I am suddenly outraged at my complacence and frightened for the future of our society and world. I have been reading Culture Jam, by Kalle Lasn (editor of Adbusters Magazine). Nick loaned it to Phil and I stole it last night and read the first few chapters — enough to realize that these nagging feelings I’ve had lately about culture, society, assimilation and happiness aren’t just the unsettling parts of maturing and growing up. I have a legitimate reason to worry that my excessive commercial media intake is negatively affecting my psyche — making me ancy and depressed at random intervals because I can’t decode my own fluctuating emotions about anything and make them make sense. I am drowning in mixed messages and counterfeited truth. It’s flying at me from all angles. And this book sat me down and said, “Hey, there are others out there who feel the same way and, guess what, we’re not crazy! We’re ready for a revolution!”

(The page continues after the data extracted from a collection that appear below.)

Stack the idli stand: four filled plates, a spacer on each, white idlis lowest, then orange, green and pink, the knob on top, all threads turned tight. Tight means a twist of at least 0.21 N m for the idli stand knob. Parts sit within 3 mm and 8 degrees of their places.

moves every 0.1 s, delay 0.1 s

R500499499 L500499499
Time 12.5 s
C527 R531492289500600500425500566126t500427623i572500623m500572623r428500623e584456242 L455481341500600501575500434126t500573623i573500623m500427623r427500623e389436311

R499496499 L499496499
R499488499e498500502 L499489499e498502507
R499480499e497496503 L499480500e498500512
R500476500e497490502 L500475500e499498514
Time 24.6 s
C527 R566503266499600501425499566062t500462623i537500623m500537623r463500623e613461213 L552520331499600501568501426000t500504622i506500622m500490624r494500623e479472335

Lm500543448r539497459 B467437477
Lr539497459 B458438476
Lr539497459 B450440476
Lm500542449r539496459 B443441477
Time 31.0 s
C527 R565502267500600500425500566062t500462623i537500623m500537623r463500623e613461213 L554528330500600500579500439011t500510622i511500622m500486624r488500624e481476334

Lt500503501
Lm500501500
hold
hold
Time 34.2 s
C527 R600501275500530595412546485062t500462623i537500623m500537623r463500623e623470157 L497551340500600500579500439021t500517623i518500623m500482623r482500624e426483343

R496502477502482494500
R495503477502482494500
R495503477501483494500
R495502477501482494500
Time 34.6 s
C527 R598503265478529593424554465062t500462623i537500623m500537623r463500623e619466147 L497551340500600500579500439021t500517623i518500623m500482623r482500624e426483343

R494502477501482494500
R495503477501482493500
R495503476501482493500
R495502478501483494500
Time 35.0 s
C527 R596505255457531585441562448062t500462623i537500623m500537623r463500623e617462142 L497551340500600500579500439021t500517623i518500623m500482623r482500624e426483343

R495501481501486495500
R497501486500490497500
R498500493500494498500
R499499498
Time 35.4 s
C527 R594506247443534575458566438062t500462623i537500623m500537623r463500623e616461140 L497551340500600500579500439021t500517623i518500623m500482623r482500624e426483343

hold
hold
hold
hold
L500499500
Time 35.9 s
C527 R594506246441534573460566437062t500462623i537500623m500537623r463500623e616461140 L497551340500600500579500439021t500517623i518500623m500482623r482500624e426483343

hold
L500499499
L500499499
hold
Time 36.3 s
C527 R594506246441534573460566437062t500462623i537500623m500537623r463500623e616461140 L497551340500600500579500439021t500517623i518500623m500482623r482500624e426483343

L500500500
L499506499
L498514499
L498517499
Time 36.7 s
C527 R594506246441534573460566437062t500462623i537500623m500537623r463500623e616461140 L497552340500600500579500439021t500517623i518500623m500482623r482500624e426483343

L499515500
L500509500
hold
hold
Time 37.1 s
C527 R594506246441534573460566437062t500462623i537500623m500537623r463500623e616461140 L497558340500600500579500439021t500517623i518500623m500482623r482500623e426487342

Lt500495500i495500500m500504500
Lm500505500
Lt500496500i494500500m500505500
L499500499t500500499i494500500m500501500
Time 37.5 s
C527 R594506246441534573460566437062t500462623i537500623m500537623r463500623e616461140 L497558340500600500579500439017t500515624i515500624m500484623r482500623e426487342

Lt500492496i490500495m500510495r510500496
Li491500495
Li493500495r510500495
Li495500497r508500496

So I’ve been thinking about changes I could make to remedy my situation and, possibly, help procure a better future for those around me and any children I might eventually have. I am ready to trash my TV. Now, I have defended television in the past and I will defend aspects of it today. But I’m not sure if I’m ready to allow what I see as the positive aspects of TV (i.e. the shows I actually like) to outweigh what the rest of the drivel does to me and how it makes me feel.

I can’t count the times in the past year that I have caught myself channel surfing, making multiple rounds through the 60-odd channels, my temper flaring because on channel after channel, something is insulting me or upsetting me or subverting my intelligence and self-confidence in order to establish an environment that might make it easier to sell me a product.

Just think about how much better I might have felt — I might feel now — had I spent that time painting, reading a book, listening to music, or anything creative. Instead, my mind was polluted with image after image of beautiful people buying the right things, followed by image after image of the right medication to round out that perfect persona.

I am totally for hedonism in small doses, but the twisted hedonism and self-importance that has allowed such a consumer culture to emerge and label itself as a free society is saddening. I have a hard time imagining how future generations are going to look back on our massive consumer binge. Will they even recognize it as excessive, or will they be so immersed in the culture we laid out for them that it’s just inherent in their nature to assume that this is the normal, natural course for human development to take?